Consultazione per gli affidamenti in-house dei tre lotti del Bacino Nord Est - 2026
Attività di consultazione rivolte agli enti e agli stakeholder interessati ai servizi oggetto dei futuri affidamenti di TPL
Proposte dei Comuni della Provincia di Biella
Il 23 febbraio 2026 (10:00 - 13:00) si è svolto presso la sede della Provincia di Biella l'incontro con i Comuni della Provincia in merito al futuro affidamento in house alla società ATAP S.p.a. per i servizi di TPL.
Nel confronto sono state affrontate tre questioni chiave che riguardano:
- la qualità del servizio che i Comuni si aspettano dal nuovo affidamento
- il ruolo della pianificazione locale nel rendere il TPL più attrattivo, efficiente ed efficace;
- il coinvolgimento dei Comuni nel coordinamento e nel monitoraggio del servizio.
1. Qualità del servizio: cosa migliorare nel nuovo affidamento in-house
I Comuni riconoscono come punti di forza dell’attuale servizio la continuità, l’affidabilità, la sicurezza e soprattutto il dialogo diretto con l’azienda, elemento che rafforza la scelta dell’in-house e consente di affrontare le criticità in modo tempestivo.
Le principali aree di miglioramento individuate riguardano:
- Riorganizzazione delle linee, superando un’impostazione ritenuta ormai superata che obbliga spesso a transitare dal capoluogo anche per spostamenti tra comuni limitrofi.
- Dimensionamento dei mezzi, con l’introduzione di veicoli più piccoli per servire in modo più capillare le aree periferiche e vallive.
- Adeguamento agli orari scolastici, per evitare scoperture legate a variazioni dei calendari e degli orari.
- Potenziamento del servizio festivo e turistico, a supporto dell’escursionismo, della mobilità lenta e dell’attrattività territoriale, anche prevedendo il trasporto biciclette.
- Servizi dedicati per eventi, come opportunità sia di sicurezza sia di nuova sostenibilità economica.
I Comuni sottolineano inoltre il proprio ruolo di ascolto quotidiano delle esigenze dei cittadini e di manutenzione delle infrastrutture locali, proponendo anche il coinvolgimento del volontariato (es.
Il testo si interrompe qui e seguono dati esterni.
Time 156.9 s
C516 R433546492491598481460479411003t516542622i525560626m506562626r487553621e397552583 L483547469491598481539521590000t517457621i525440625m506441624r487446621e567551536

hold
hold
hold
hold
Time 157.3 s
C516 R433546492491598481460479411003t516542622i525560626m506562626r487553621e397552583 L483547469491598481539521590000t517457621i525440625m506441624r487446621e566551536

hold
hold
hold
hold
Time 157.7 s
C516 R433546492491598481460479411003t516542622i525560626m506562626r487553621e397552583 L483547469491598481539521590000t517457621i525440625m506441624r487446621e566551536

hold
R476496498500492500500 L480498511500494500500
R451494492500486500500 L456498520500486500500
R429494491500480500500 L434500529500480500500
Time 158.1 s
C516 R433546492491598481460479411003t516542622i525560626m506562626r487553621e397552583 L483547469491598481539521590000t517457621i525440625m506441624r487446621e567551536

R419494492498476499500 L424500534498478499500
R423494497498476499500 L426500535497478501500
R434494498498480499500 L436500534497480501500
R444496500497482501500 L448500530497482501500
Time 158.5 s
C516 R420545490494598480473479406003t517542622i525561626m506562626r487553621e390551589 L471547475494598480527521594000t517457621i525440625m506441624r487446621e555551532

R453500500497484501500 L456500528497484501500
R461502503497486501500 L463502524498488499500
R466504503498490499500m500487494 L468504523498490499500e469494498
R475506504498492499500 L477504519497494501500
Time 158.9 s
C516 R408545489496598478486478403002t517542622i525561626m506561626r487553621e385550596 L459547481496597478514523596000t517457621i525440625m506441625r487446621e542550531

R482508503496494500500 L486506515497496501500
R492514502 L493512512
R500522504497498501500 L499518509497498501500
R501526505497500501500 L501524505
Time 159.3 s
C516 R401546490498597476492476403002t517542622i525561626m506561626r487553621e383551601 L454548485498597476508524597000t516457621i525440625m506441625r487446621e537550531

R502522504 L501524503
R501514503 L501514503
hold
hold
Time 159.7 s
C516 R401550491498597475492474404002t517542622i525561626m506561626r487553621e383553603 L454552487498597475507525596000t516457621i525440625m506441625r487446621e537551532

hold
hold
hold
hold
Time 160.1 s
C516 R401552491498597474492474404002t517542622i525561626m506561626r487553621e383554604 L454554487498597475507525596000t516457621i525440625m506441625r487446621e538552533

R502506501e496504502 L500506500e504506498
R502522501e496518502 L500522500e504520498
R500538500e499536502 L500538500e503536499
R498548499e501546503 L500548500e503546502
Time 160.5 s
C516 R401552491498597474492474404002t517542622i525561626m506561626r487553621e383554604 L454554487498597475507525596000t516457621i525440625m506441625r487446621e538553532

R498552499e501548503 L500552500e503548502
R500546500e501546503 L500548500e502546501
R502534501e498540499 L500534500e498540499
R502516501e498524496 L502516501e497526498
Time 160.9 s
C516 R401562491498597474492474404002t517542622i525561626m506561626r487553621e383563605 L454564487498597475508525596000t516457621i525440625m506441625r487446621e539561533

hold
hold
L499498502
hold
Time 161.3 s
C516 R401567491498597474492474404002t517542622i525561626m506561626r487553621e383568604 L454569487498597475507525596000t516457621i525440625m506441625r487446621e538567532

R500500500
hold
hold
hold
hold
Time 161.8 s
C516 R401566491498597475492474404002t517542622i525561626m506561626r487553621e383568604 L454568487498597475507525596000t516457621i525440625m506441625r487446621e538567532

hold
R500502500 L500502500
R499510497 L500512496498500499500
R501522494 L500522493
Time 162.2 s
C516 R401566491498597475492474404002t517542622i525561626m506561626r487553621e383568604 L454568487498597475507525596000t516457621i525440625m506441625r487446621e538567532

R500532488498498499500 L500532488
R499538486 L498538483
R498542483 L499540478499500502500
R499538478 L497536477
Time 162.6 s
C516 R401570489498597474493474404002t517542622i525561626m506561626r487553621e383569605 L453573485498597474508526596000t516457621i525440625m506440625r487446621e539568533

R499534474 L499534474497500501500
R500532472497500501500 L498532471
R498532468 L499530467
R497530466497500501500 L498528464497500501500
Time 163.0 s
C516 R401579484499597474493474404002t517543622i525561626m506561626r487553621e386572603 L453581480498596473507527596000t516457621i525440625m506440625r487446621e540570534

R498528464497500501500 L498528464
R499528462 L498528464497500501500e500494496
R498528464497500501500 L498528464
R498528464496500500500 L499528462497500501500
Auser) per integrare servizi a chiamata rivolti alle fasce più fragili.
2. Pianificazione locale e attrattività del TPL
La pianificazione è considerata decisiva per adattare il TPL alle caratteristiche del Biellese.
Tra le proposte emerse:
- Linee circolari secondarie nelle vallate, operate con mezzi piccoli e collegate ai nodi principali, per rendere più efficienti i flussi.
- Riqualificazione delle fermate, soprattutto extraurbane, dotandole di paline identificative e orari visibili.
- Coordinamento stretto con scuole, aree industriali e servizi sanitari, per adeguare il servizio ai flussi reali di studenti e lavoratori.
- Sinergie con enti turistici e sanitari (ATL, ASL, GAL) per co-progettare servizi legati a turismo e benessere.
- Coinvolgimento degli autisti nella pianificazione, evitando progettazioni astratte e valorizzando la conoscenza operativa del territorio.
Sul piano dell’attrattività, la digitalizzazione è ritenuta centrale: app per il tracciamento in tempo reale dei mezzi, bigliettazione digitale e sviluppo graduale di servizi a chiamata (on-demand), in particolare nei giorni festivi o per utenze specifiche.
3. Coinvolgimento dei Comuni nel coordinamento e monitoraggio
I Comuni propongono un modello di governance fondato su coordinamento territoriale e flussi informativi bidirezionali.
Le modalità suggerite includono:
- Tavoli di coordinamento per aree geografiche, per affrontare le specificità locali.
- Assemblee periodiche con ATAP, per confrontarsi sui dati e sulle criticità.
- Reti locali con il Terzo Settore, per integrare mobilità pubblica e mobilità sociale.
Sul piano operativo, vengono proposti:
- Sondaggi trimestrali sul territorio, promossi dai sindaci per raccogliere dati su soddisfazione e criticità
- Canali diretti di comunicazione con l’azienda, già sperimentati con efficacia.
- Valorizzazione dei feedback degli autisti, come fonte primaria di conoscenza operativa.
Il modello delineato è multilivello: i Comuni raccolgono e rappresentano le esigenze, la Provincia e la Regione supportano la visione d’insieme e la rete viaria, l’azienda integra dati e competenze operative.
Questo dibattito è aperto a chi non ha partecipato all’incontro e a chi desidera aggiungere elementi, portare esempi dal proprio territorio, rafforzare o riorientare le proposte emerse.
I contributi possono concentrarsi su una o più delle tre questioni, oppure proporre connessioni trasversali tra qualità del servizio, pianificazione e governance.